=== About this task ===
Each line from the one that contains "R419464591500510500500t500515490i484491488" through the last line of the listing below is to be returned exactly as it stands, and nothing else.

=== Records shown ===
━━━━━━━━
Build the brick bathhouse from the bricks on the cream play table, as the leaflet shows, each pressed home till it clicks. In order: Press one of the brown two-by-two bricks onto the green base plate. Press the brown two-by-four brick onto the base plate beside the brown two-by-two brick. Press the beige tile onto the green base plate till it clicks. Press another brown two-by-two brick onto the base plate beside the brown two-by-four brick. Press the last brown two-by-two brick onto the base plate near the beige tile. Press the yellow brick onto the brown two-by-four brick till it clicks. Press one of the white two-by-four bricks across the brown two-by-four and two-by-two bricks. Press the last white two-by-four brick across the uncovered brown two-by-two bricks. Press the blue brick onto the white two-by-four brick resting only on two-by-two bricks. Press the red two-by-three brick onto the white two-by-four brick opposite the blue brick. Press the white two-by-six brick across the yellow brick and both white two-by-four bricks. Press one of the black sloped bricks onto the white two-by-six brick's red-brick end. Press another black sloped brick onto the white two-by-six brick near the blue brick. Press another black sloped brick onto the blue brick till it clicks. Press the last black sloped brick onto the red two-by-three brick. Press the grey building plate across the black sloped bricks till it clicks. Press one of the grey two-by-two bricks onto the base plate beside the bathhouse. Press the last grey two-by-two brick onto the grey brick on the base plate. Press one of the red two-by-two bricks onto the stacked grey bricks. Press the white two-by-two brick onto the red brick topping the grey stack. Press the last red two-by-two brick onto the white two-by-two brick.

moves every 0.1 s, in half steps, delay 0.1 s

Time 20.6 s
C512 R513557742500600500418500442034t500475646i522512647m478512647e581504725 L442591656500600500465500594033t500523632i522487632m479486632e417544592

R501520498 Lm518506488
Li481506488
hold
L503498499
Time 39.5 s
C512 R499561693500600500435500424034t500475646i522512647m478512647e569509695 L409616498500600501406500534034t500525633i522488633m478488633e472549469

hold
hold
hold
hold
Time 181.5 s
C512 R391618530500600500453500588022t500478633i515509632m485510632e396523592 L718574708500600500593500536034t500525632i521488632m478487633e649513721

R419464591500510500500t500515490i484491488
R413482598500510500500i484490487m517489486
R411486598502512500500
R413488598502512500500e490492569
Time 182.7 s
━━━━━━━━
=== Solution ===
R419464591500510500500t500515490i484491488
R413482598500510500500i484490487m517489486
R411486598502512500500
R413488598502512500500e490492569
Time 182.7 s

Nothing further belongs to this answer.